Acabou. Como é natural nas coisas, tudo acaba. É triste, mas também é bom. O que me deixa triste, aqui, é: e agora? Que relação terei com estas pessoas? Aqui e agora, se vêem as relações que foram criadas. Eu nunca acreditei muito em relações criadas a partir da escola, porquê? Porque normalmente, não existe a necessidade das pessoas se esforçarem pela relação, porquê? Porque amanhã é outro dia e tudo estará bem e estaremos juntos outra vez. Não há necessidade de marcar um café, ou um almoço, ou um encontro, nada. Não existe esse esforço, daí a levar as coisas a um estado de conforto dificilmente abdicável. E agora que as coisas acabaram? E agora que tem de haver esforço? Agora que há necessidade de estar com aquele fulano com quem me ria à brava?  É curioso e estúpido, estar a imaginar quem irá ligar a quem, para marcar não sei o quê.

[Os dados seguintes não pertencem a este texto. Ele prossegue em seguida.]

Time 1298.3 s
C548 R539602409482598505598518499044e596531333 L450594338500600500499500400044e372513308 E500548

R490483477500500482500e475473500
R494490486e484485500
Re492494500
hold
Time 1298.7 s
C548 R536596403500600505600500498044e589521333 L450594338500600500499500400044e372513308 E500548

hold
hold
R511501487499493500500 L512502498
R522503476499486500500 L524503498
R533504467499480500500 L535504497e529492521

Quem terá a iniciativa? Quem não quererá saber de mais nada? É maravilhoso para mim pensar nessas possibilidades, provavelmente porque tenho tempo demais para pensar nessas coisas, ou provavelmente porque dou demasiado valor às pessoas com quem me relaciono.  Talvez por dar demasiada importância à amizade, é que fiquei sem amigos. Por ser demasiado exigente? Não sei.

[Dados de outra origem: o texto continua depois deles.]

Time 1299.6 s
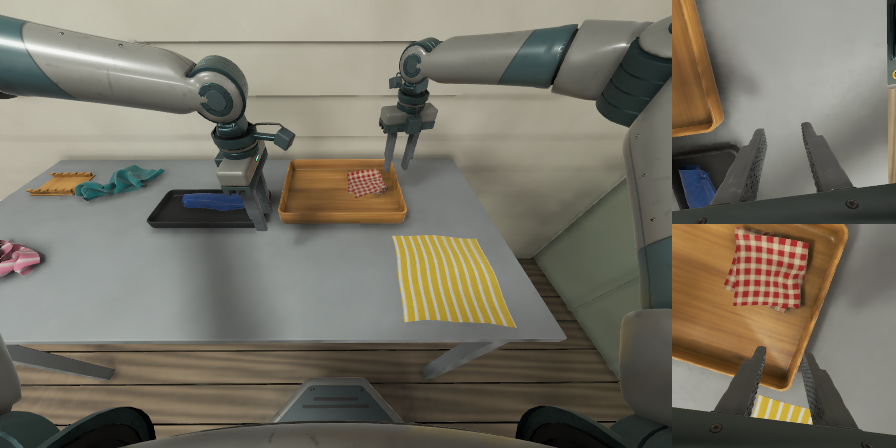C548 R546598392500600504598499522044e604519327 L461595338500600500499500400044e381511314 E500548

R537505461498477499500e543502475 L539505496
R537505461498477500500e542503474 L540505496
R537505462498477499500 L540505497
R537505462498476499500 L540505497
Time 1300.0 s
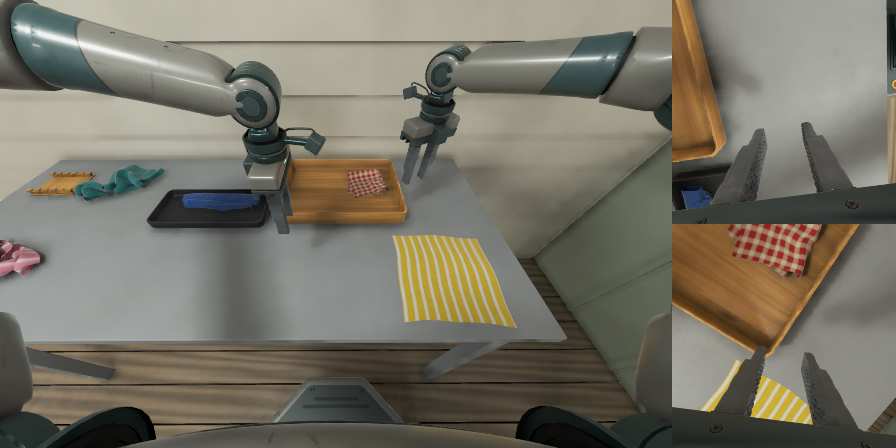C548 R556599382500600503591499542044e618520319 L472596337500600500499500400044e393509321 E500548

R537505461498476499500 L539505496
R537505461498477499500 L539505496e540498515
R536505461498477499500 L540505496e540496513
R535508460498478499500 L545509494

What now? Para ser sincero, não sei. Vou tentar marcar o máximo de coisas possíveis com o máximo de pessoas possíveis. O trabalho começa e aperta, mas quando se quer, nada é impedimento. Mas e as outras pessoas, farão o mesmo esforço? Também não sei. Não sei com que contar. Porque tudo que tínhamos como assente, desapareceu: a escola. Se queremos uma nova “escola”, temos que a ser nós a criar. Não tem que ser da praxe, marcar este tipo de encontros. Detesto isso, as coisas têm que sair naturalmente.

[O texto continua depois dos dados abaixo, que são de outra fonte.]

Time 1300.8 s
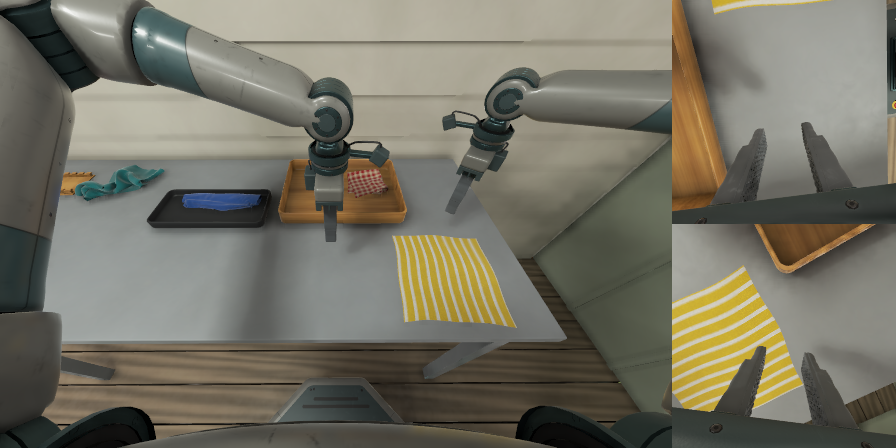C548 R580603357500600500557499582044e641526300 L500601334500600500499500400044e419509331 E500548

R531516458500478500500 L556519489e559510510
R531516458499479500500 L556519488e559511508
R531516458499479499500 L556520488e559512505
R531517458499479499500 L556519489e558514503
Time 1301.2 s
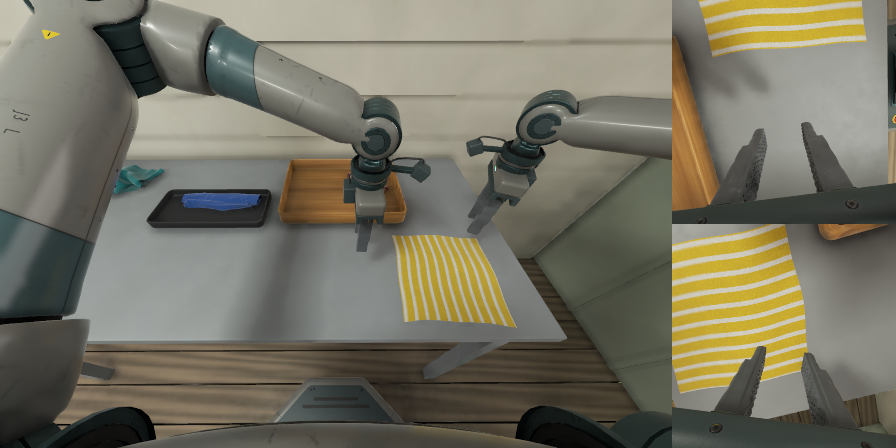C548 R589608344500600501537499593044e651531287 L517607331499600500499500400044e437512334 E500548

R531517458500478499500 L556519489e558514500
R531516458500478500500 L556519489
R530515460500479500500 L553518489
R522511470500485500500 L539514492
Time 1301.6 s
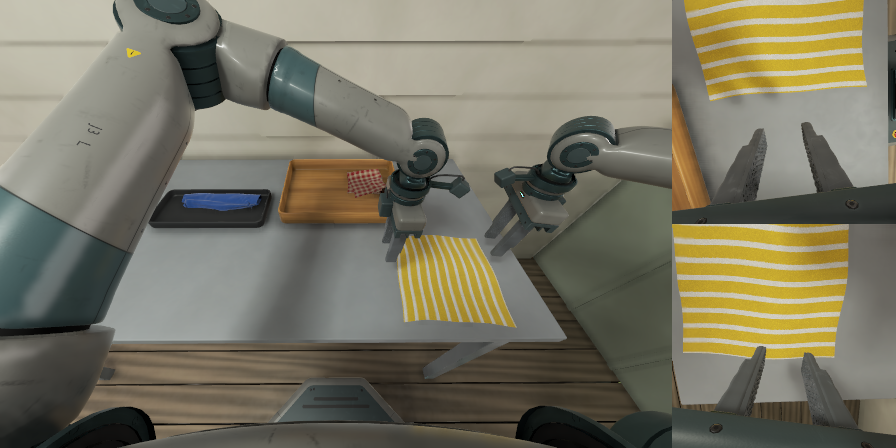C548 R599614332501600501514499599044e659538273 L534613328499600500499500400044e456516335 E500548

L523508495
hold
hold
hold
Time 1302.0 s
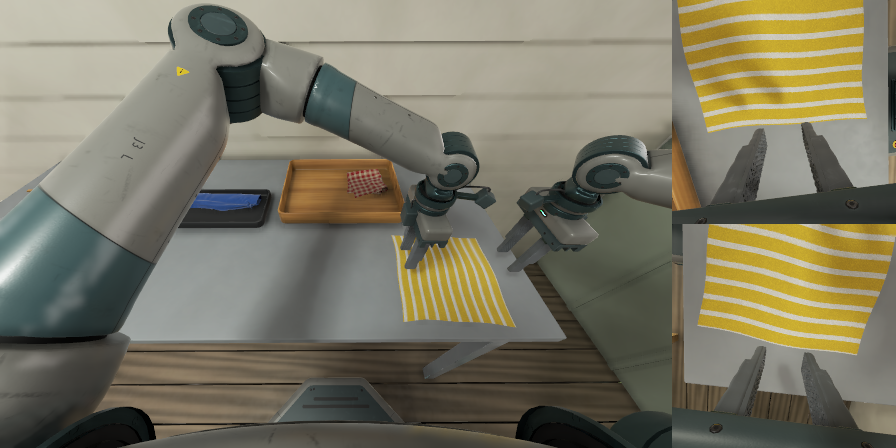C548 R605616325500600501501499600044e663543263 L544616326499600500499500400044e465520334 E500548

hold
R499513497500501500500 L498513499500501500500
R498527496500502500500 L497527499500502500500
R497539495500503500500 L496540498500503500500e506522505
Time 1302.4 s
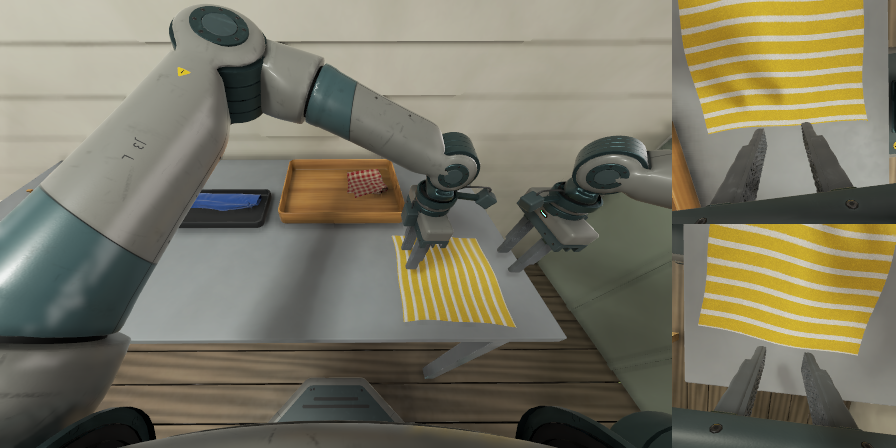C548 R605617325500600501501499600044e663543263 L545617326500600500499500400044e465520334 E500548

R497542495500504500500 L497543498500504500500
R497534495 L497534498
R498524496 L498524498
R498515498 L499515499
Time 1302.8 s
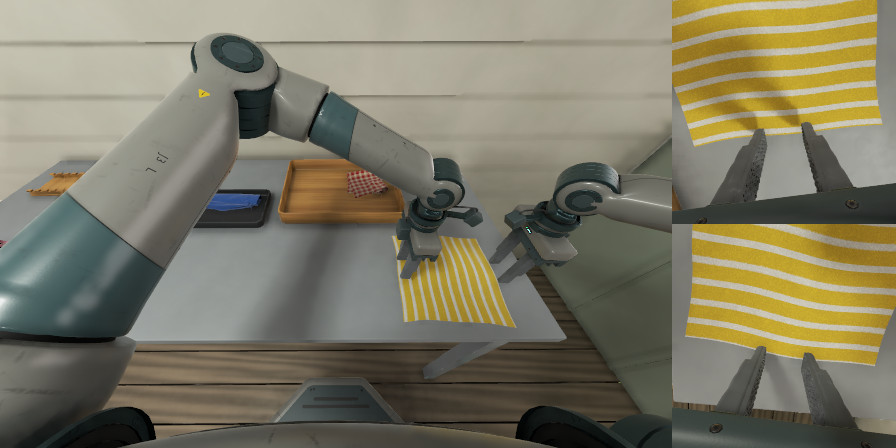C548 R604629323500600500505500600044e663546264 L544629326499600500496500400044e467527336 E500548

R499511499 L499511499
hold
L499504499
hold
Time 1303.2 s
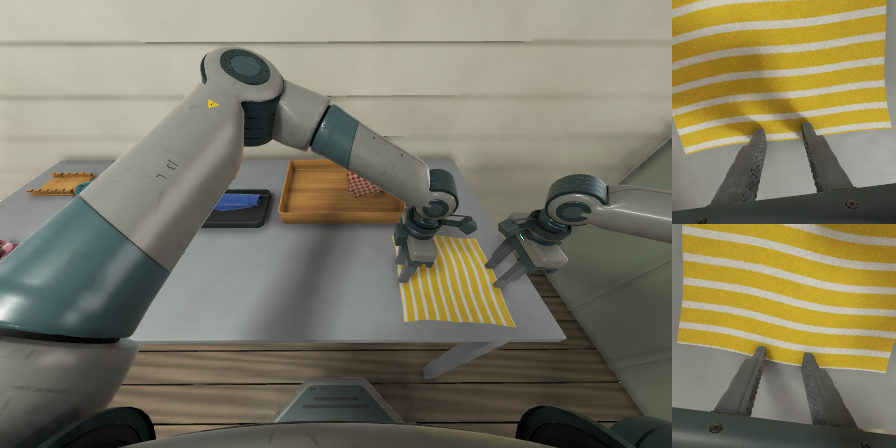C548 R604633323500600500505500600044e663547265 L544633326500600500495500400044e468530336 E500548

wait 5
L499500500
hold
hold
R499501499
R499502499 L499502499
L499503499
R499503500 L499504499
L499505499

Este tema, há já algum tempo queria abordar. Não por querer dar alguma dica aos meus colegas (digo “colegas”, por não lhe saber dar outro nome…) do género: pessoal, estou aqui sozinho, convidai-me para alguma coisa. Não preciso disso, eu costumo ter a iniciativa. Mas também por ter a certeza que pouquíssimos deles, vêm aqui ler o que escrevo, não por desconhecimento que escrevo, mas outra coisa qualquer. Para terminar, deixo-vos com esta frase:

“(…) se consideras, porém, “amigo” alguém em quem não confias tanto como em ti próprio, então cometes um erro grave e mostras não conhecer bem o significado da verdadeira amizade.” Cartas a Lucílio, Séneca

P.S: Para os que de facto lêem e que se sentiram incomodados:

Se de facto se sentem incomodados, é porque me consideram vosso amigo. Se tal é verdade, então, como vosso amigo que vocês consideram, compreendei e respeitai a minha opinião. Para os que não compreendem, então, provavelmente, não sou vosso amigo e, assim sendo, não têm nada com que se preocupar. 🙂

Read Full Post »

Hoje vivi uma situação desagradável. Daquelas que são perfeitamente evitáveis, mas, que pela força da estupidez humana, ocorrem. Foi-me dado um questionário para preencher. (o tema, para o caso não é importante, apenas é importante salientar que faz parte de um projecto final do curso de gestão) Aceitei-o e comecei a ler. Contudo, em menos de cinco minutos, estava-me a levantar da cadeira e, em plenos pulmões, no meio da biblioteca, disse, à pessoa que me tinha entregue: “isto é uma merda”. Bem, aqui começa a estupidez. Reconheço isso. Reconheço que não havia necessidade de incomodar as outras pessoas que por ali estavam. Mas reconheço que aquilo era uma merda. E porque é que tão infeliz questionário merece uma adjectivação tão pesada? Por possuir três características fantásticas:

  1. Perguntas redundantes.
  2. Perguntas contraditórias.
  3. Perguntas sem qualquer sentido.

Pois bem, o que me leva neste momento a escrever este post, não é propriamente o facto da pessoa que me entregou o questionário, ter ficado lixada comigo. Nem o facto de mais três pessoas terem a mesma opinião que eu. Nem mesmo a parte em que um colega meu tenta explicar o problema do questionário e o mesmo, automaticamente,  é-lhe arrancado das mãos. Não, o post não é sobre isso. É mais sobre a relação entre a crítica e o orgulho.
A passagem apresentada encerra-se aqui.